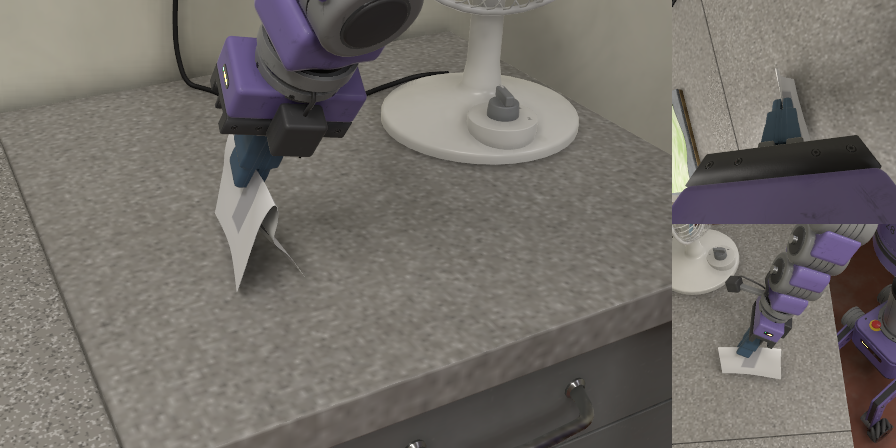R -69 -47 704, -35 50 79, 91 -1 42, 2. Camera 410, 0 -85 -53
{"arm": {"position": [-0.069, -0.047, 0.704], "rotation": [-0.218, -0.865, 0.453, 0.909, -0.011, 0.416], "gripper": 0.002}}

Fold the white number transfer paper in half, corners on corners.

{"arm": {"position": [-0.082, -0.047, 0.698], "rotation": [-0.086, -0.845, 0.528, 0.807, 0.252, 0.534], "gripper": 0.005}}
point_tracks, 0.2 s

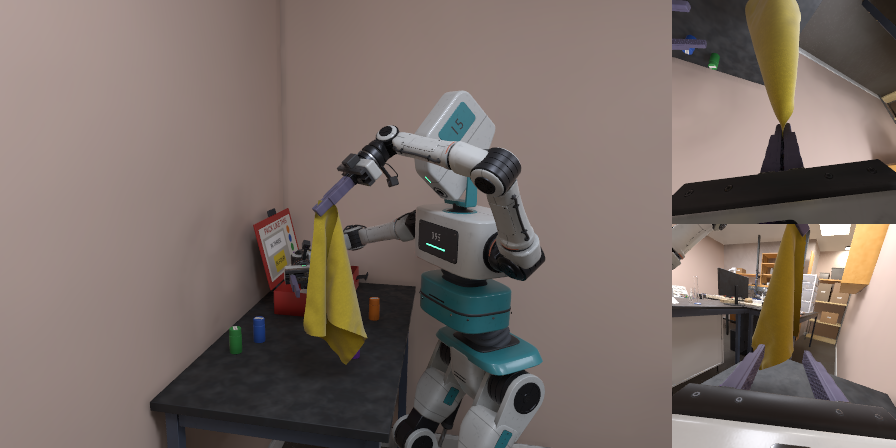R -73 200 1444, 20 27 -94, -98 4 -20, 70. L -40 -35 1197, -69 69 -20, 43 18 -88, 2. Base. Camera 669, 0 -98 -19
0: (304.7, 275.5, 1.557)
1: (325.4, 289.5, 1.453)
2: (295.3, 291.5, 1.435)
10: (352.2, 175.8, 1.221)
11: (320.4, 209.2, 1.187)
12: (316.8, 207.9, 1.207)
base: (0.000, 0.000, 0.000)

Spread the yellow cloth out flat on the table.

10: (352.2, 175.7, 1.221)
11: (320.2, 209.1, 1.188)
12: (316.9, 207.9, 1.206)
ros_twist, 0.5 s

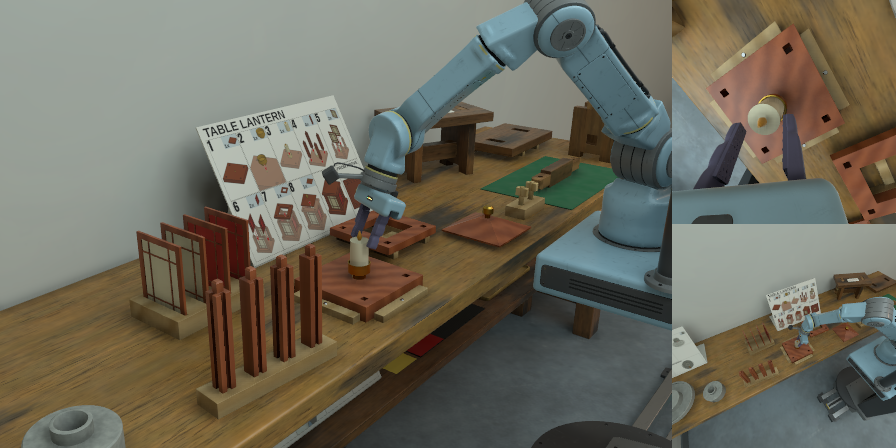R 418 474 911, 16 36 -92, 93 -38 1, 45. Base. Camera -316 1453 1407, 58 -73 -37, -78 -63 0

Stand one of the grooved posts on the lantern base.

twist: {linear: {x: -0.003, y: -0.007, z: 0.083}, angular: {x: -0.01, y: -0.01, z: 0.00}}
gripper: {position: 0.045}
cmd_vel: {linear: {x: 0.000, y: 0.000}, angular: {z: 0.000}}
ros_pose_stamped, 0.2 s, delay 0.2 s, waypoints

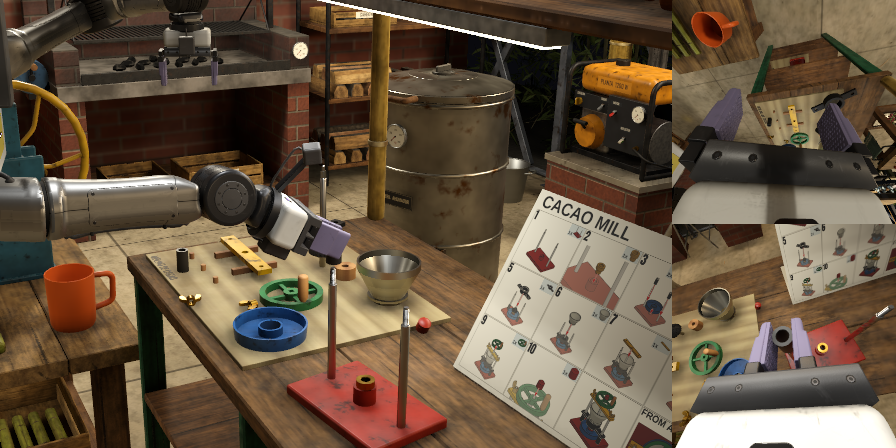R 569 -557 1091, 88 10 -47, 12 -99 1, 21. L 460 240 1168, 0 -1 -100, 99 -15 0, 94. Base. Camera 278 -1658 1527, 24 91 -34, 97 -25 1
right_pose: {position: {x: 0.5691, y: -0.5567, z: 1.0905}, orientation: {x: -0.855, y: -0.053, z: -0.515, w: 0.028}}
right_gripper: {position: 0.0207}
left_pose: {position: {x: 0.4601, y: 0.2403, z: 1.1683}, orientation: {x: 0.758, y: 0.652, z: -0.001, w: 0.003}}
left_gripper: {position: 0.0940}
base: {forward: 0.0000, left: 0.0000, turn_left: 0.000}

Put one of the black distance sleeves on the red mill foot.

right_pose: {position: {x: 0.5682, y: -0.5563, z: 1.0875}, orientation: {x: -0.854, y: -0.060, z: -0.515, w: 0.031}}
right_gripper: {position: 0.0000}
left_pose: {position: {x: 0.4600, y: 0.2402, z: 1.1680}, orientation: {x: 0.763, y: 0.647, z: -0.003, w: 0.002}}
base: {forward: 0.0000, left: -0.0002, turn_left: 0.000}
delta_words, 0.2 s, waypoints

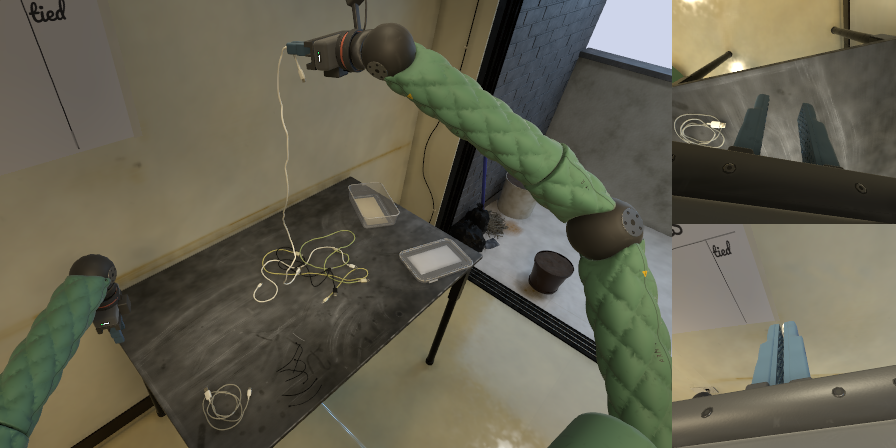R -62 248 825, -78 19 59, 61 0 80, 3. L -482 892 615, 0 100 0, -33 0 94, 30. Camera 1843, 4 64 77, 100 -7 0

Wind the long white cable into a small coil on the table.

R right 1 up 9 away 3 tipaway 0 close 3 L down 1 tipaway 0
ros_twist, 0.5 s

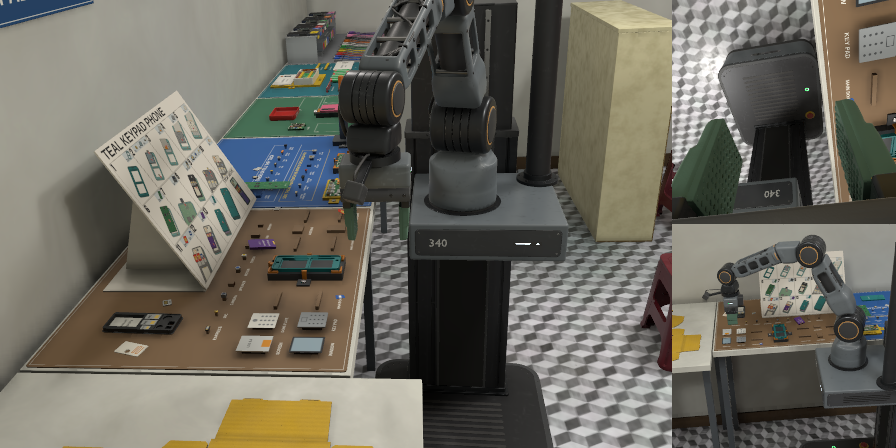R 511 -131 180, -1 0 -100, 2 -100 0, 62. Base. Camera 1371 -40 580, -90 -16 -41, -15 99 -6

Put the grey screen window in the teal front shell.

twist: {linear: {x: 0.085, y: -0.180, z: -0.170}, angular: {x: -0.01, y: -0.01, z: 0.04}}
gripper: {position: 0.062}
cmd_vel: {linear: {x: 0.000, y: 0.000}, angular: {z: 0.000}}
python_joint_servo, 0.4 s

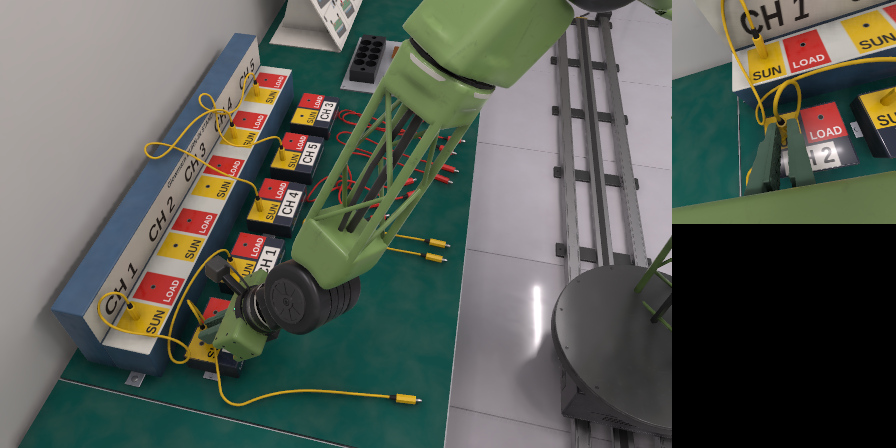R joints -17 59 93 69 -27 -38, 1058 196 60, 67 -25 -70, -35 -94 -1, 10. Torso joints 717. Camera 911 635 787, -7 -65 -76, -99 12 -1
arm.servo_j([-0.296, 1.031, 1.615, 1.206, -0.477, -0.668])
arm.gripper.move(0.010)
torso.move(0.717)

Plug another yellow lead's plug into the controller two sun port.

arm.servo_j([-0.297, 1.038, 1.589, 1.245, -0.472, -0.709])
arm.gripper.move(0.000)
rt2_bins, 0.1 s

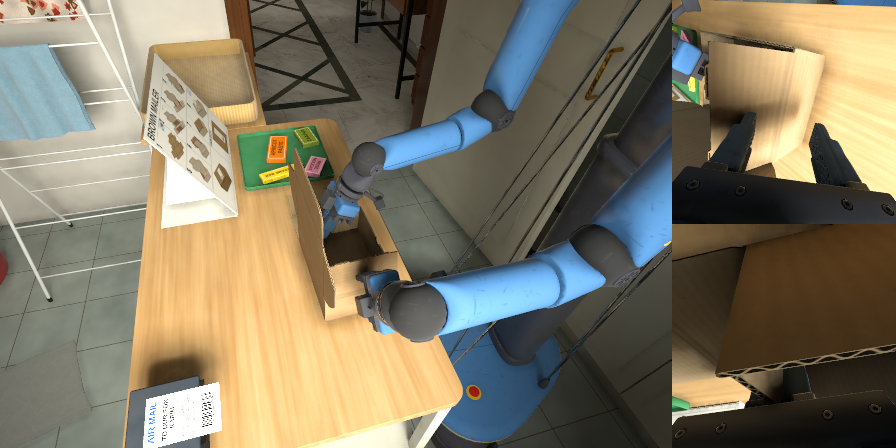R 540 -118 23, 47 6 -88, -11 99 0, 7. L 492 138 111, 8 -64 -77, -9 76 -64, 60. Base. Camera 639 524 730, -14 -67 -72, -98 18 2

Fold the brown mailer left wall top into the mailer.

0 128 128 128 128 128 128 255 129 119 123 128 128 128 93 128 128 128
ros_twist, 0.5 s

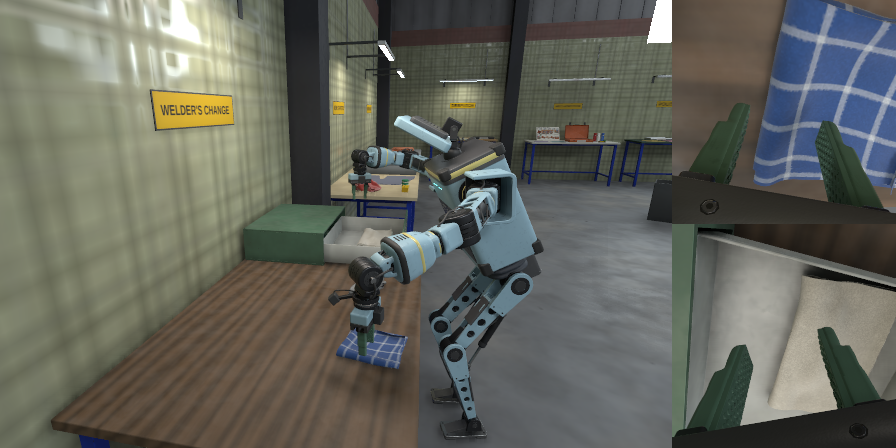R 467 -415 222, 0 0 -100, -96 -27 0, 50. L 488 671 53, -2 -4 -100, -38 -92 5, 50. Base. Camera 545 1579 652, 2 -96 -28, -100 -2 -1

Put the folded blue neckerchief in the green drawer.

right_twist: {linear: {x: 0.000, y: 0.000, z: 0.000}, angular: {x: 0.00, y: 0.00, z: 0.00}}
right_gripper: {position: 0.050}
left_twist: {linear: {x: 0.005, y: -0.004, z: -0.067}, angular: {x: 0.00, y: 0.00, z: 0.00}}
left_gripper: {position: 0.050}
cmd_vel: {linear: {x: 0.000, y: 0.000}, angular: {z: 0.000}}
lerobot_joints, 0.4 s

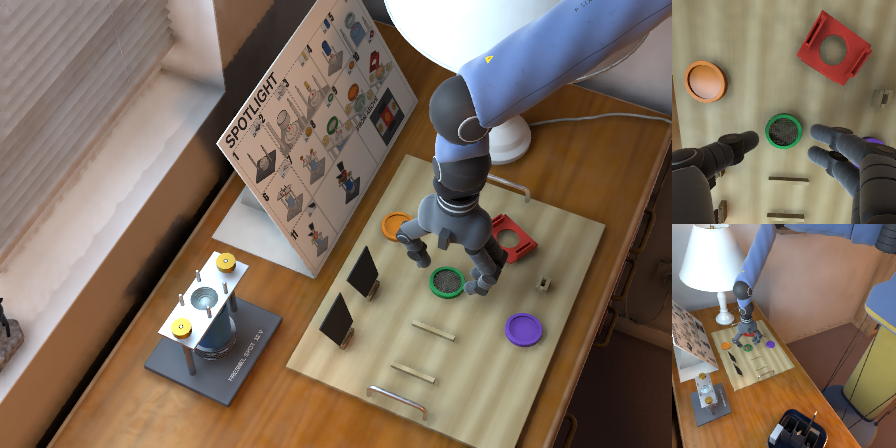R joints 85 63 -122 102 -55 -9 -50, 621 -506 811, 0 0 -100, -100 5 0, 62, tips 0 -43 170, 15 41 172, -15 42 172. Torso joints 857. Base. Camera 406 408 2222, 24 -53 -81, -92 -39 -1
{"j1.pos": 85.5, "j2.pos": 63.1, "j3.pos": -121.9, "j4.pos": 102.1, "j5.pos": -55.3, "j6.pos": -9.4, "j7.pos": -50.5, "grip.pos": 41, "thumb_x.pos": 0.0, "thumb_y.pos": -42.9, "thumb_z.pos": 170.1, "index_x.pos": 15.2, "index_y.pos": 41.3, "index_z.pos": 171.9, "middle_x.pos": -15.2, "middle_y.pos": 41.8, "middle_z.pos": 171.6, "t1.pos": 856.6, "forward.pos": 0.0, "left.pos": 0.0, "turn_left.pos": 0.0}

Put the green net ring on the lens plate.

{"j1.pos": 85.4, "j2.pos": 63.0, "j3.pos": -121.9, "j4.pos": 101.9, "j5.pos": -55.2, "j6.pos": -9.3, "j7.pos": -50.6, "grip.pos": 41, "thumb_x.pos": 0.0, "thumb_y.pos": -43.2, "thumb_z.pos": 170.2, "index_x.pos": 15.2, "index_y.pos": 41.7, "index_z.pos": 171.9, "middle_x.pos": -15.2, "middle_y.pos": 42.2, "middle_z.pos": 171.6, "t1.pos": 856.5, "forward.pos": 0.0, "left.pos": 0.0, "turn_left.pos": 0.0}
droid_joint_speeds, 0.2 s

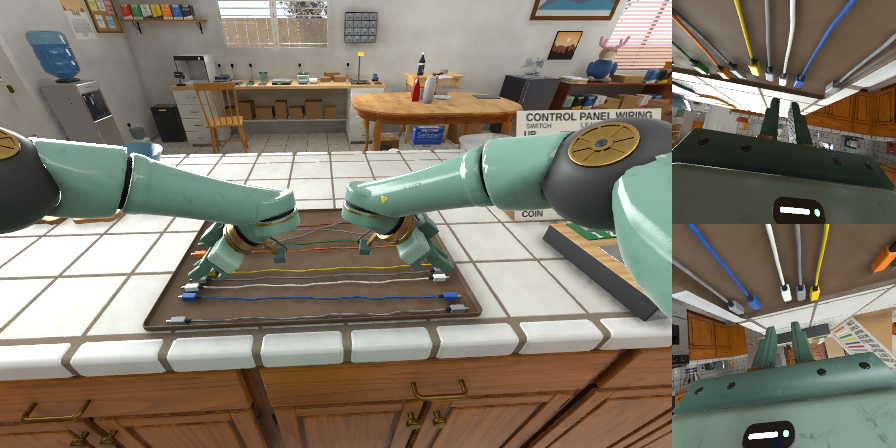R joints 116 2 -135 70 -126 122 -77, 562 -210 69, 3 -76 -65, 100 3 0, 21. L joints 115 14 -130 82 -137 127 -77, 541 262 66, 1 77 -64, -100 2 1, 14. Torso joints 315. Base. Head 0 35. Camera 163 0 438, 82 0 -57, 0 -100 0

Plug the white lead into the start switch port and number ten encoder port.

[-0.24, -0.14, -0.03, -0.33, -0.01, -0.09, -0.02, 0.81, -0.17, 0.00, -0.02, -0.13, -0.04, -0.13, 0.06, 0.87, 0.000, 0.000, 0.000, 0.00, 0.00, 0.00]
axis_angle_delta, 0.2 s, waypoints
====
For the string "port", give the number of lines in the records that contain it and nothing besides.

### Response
2